A free-response question for students is: Describe the relationship between salary and experience at each company.  Also describe how the relationship varies (if at all) with regard to whether the employee works with cats or dogs. Reading and grading their responses can take a while, though.  A multiple-choice version could present students with four descriptions and ask them to match each description to a graph.  Here are some descriptions:

  • (a) Salary increases much more quickly, for each additional year of experience, for cat lovers than for dog lovers.  But dog lovers start out with much higher salaries than cat lovers, so much that it takes a bit more than 30 years of experience for cat lovers to catch up.
  • (b) Salary increases by about $2000 for each additional year of experience, essentially the same for both cat and dog lovers, but cat lovers earn about $10,000 more than dog lovers at every experience level.
  • (c) Salary increases by about $2000 for each additional year of experience, essentially the same for both cat and dog lovers.
  • (d) Salary increases much more quickly, for each additional year of experience, for cat lovers than for dog lovers.  Cat lovers generally earn less than dog lovers if they have less than about 20 years of experience, but cat lovers generally earn more than dog lovers beyond 20 years of experience.

Which graph goes with which description?  (a): Graph D; (b): Graph B; (c): Graph A; (d): Graph C


Multivariable thinking is a core component of statistical thinking.  The 2016 GAISE recommendations (here) explicitly called for introductory students to experience multivariable thinking in a variety of contexts.  I think this example about smoking and lung capacity provides a rich context for such a learning activity.  The surprising aspect of the initial finding captures students’ attention, and the resulting explanation involving age is both understandable and comforting.

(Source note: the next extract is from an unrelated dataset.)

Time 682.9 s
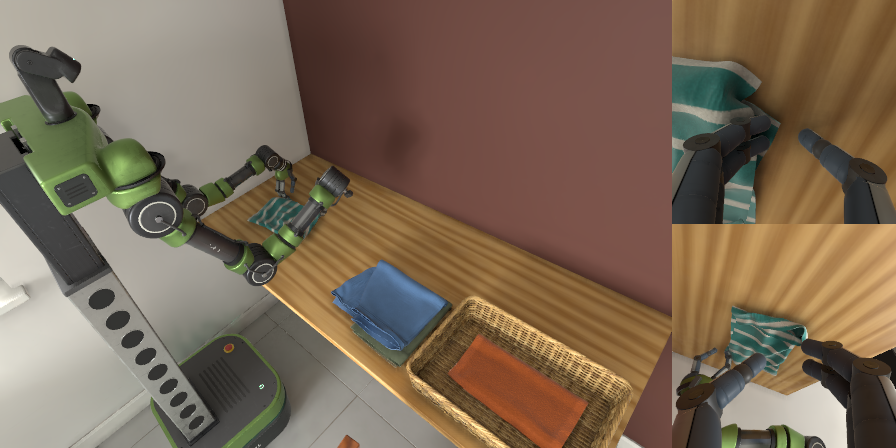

Statistics and data truly can illuminate important questions about the world.  Introductory students can experience this on the first day of class.


P.S. Michael Kahn wrote about this dataset for Stats magazine in 2003, when Beth Chance and I edited that magazine, and also for the Journal of Statistics Education in 2005 (here).  The JSE article describes the source of the data and also contains a link to the datafile (near the end of the article).

A recent JSE article (here), written by Kevin Cummiskey and co-authors, uses this dataset for introducing students to causal inference.

De Veaux’s article and dataset about the worth of a fireplace can be found among ASA’s Stats 101 resources (here).  This example is also mentioned in the 2016 GAISE report (here).

Minitab statistical software (here) was used to produce the graphs in this post.